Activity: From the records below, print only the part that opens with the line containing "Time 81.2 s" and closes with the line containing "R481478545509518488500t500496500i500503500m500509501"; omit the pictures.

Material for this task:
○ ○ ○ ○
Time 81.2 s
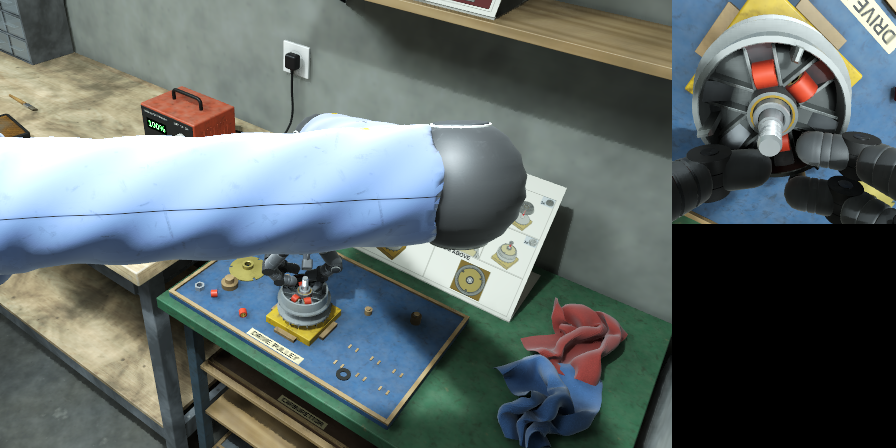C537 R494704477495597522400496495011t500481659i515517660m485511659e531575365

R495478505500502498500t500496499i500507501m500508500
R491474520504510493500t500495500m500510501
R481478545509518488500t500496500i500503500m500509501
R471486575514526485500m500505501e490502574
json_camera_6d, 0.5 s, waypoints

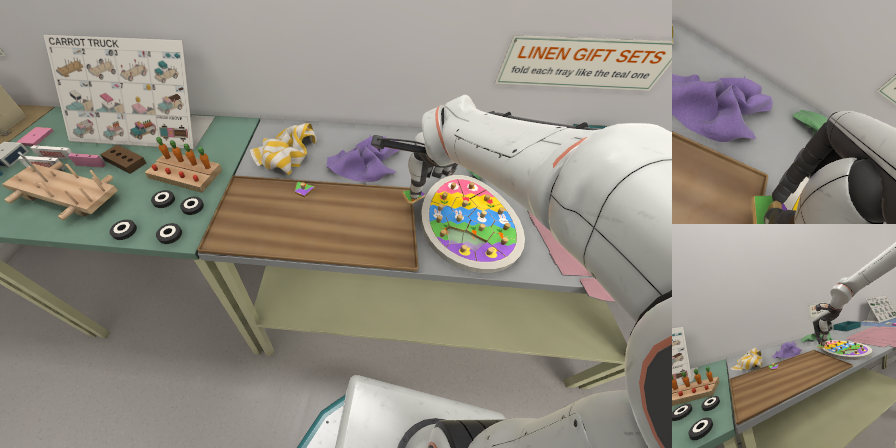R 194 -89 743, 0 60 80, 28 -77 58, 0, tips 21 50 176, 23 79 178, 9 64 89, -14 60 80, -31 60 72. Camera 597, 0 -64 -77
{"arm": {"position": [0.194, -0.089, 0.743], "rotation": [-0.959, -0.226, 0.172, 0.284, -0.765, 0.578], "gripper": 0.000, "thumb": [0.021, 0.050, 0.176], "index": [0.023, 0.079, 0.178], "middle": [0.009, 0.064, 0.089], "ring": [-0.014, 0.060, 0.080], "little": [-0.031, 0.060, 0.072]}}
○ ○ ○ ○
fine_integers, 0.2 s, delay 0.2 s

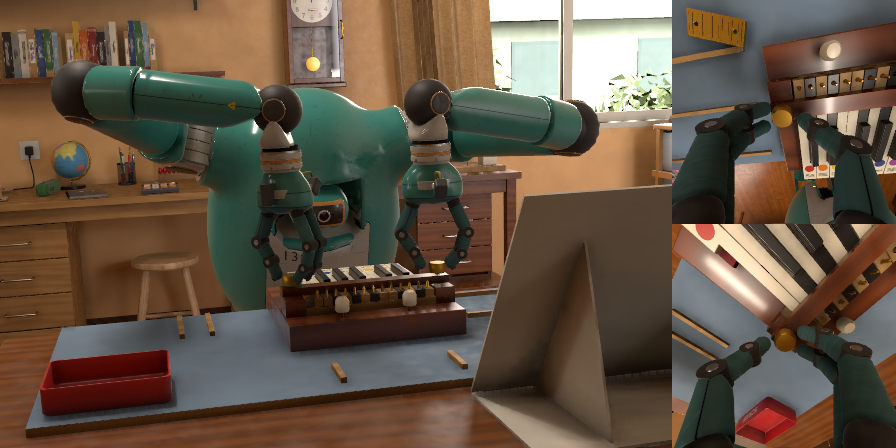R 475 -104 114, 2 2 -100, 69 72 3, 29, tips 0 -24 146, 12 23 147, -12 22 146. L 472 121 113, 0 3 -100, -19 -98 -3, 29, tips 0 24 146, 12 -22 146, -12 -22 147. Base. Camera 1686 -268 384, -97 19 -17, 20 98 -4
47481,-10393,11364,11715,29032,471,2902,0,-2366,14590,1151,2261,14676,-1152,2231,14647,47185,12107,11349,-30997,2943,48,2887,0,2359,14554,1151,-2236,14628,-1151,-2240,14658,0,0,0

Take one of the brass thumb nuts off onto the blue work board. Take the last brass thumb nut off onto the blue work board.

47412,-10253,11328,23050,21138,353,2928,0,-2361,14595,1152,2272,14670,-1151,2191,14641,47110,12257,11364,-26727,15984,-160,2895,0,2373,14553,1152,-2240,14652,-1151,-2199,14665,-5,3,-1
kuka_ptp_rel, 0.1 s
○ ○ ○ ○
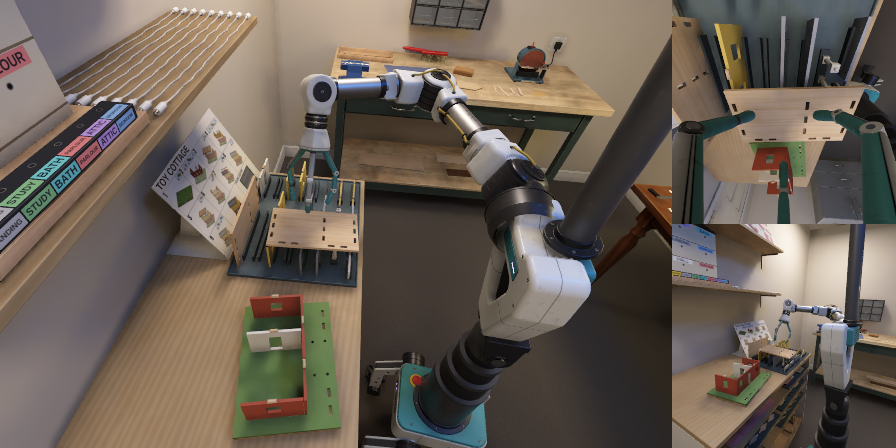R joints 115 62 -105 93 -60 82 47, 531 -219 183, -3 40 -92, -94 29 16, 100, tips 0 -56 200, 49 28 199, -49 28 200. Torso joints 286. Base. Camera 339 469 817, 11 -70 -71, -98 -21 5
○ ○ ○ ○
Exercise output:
Time 81.2 s
C537 R494704477495597522400496495011t500481659i515517660m485511659e531575365

R495478505500502498500t500496499i500507501m500508500
R491474520504510493500t500495500m500510501
R481478545509518488500t500496500i500503500m500509501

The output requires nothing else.